Loss stuck at quantization aware training for 16bits

hoyuet_wu · April 16, 2025, 9:16am

Dear all,

I am training a very tiny transformer model on pytorch. training with the default settings work fine for me. the training loss and validation loss are decreasing gradually. but why I try to appy fake quantization to all of the linear layers, both of the losses stop decreasing, but stay at a constant from the beginning.

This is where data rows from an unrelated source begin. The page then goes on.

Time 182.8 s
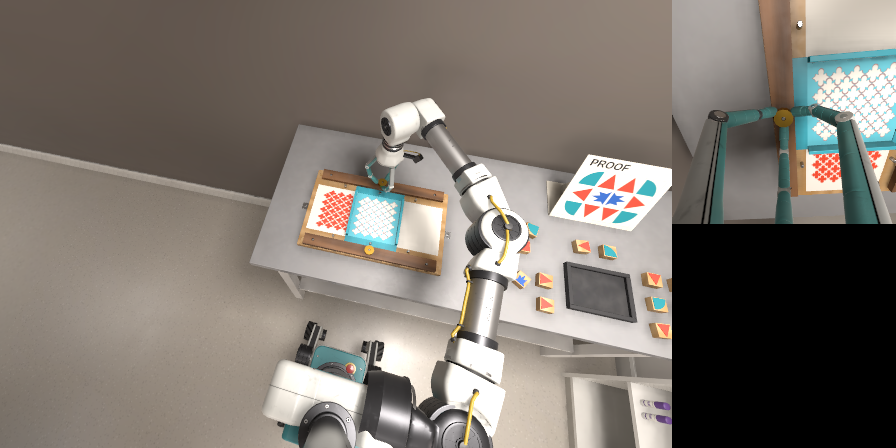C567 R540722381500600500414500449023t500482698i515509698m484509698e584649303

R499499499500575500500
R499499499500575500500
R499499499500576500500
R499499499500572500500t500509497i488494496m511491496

May I ask what have gone wrong please?

below is the forward function for the model

    def forward(self, x, targets = None, quantize = False, normalize = True):
        batch_size, sequence_length = x.shape
        # Get token and position embeddings
        tok_emb = self.token_embedding_table(x)
        pos_emb = self.position_embedding_table(torch.arange(sequence_length, device=DEVICE))
        x = tok_emb + pos_emb
        # apply normalization
        if normalize:
            x = self.ln1(x)
        # --- Enter Attention Block   ---
        # Create Q, K, V matrices with weightings
        Q = self.query(x)
        K = self.key(x)
        V = self.value(x)
        attention = Q @ K.transpose(-2, -1) / self.scale
        # Apply softmax
        attention_weights = F.softmax(attention, dim=-1)
        weighted_value = attention_weights @ V
        x = x + weighted_value
        # --- Exit Attention Block    ---
        # --- Enter Feedforward Block ---
        if normalize:
            x = self.ln2(x)
        x_ff_linear1 = self.feed_forward_Linear1(x)
        x_ff_relu = self.feed_forward_relu(x_ff_linear1)
        x_ff_linear2 = self.feed_forward_Linear2(x_ff_relu)
        x = x + x_ff_linear2
        # --- Exit Feedforward Block  ---
        if normalize:
            x = self.ln_f(x)
        logits = self.lm_head(x)
        # calculate loss
        if targets is None:
            loss = None
        else:
            B, T, C = logits.shape
            logits = logits.view(batch_size * sequence_length, VOCAB_SIZE)
            targets = targets.view(batch_size * sequence_length)
            loss = F.cross_entropy(logits, targets)
        # Return logits and loss
        return logits, loss

and here is how I try to quantize the model

        # quantization for linear layers
        self.quant_16_linear = quant.QConfig(
            activation = quant.FakeQuantize.with_args(
                observer = quant.MinMaxObserver,
                quant_min = - 32768,
                quant_max = 32767,
                dtype = torch.qint32,
                qscheme = torch.per_tensor_affine
            ),
            weight = quant.FakeQuantize.with_args(
                observer = quant.MinMaxObserver,
                quant_min = - 32768,
                quant_max = 32767,
                dtype = torch.qint32,
                qscheme = torch.per_tensor_affine
            )
        )
        if quantize:
            self.query.qconfig = self.quant_16_linear
            self.key.qconfig = self.quant_16_linear
            self.value.qconfig = self.quant_16_linear
            self.feed_forward_Linear1.qconfig = self.quant_16_linear
            self.feed_forward_Linear2.qconfig = self.quant_16_linear
            self.lm_head.qconfig = self.quant_16_linear

jerryzh168 · April 18, 2025, 3:21am

I think it might be hard for us to provide and advice, maybe try increase the learning rate? or tune some other hyper parameters?